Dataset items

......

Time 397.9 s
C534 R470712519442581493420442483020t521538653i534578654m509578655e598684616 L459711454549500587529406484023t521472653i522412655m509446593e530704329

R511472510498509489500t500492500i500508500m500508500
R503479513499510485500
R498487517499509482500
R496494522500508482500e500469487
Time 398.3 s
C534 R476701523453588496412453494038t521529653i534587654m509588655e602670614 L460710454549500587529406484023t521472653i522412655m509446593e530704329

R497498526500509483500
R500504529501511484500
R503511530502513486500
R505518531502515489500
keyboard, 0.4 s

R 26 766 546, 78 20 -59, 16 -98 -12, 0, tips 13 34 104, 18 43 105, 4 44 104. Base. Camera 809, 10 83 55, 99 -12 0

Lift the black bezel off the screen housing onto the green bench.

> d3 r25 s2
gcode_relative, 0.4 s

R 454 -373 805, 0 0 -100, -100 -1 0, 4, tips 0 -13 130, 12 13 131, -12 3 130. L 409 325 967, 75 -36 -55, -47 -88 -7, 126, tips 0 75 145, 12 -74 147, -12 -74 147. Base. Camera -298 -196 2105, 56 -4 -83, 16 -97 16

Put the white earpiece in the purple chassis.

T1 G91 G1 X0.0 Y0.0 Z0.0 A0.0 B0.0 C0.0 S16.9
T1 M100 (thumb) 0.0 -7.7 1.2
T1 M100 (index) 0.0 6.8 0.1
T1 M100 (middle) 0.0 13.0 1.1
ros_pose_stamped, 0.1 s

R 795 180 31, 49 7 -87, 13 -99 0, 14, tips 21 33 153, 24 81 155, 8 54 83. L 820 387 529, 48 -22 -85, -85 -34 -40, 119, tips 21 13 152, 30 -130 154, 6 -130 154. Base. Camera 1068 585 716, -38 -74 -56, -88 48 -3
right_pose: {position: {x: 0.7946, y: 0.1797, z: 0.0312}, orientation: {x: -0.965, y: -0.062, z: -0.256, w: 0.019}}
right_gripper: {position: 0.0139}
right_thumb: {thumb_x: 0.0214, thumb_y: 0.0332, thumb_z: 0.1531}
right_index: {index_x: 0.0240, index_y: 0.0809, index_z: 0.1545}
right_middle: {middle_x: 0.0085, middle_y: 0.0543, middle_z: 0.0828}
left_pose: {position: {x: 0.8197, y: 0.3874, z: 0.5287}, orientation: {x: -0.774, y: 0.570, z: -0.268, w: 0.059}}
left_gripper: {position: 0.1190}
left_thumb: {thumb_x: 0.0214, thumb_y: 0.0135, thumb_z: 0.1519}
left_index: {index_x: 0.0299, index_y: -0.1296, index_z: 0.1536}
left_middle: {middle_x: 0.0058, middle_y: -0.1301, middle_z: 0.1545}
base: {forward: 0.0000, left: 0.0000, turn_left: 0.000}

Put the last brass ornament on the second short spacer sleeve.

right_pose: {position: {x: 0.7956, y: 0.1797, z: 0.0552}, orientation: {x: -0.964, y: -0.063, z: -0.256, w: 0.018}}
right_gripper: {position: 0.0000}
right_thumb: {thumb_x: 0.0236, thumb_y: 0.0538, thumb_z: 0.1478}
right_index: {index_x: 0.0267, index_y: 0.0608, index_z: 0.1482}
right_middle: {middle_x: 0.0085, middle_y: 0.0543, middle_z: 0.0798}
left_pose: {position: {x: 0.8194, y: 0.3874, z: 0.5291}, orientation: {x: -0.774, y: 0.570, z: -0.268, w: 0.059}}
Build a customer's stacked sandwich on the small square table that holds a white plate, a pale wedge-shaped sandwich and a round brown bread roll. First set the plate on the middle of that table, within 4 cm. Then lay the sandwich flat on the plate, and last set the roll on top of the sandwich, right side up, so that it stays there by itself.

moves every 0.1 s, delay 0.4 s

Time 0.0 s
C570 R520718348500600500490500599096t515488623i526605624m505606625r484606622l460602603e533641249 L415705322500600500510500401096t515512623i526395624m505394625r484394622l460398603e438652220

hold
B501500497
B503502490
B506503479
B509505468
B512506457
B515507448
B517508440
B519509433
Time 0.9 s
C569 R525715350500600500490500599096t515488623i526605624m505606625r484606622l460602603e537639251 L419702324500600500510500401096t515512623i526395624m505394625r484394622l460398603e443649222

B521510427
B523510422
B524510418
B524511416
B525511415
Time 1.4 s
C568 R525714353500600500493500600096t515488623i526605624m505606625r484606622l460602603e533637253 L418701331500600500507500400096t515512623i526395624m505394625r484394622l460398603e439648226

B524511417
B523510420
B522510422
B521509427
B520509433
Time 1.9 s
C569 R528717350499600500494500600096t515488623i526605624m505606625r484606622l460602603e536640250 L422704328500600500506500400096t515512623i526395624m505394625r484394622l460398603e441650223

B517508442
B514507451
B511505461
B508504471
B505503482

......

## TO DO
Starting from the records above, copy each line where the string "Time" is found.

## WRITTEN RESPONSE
Time 397.9 s
Time 398.3 s
Time 0.0 s
Time 0.9 s
Time 1.4 s
Time 1.9 s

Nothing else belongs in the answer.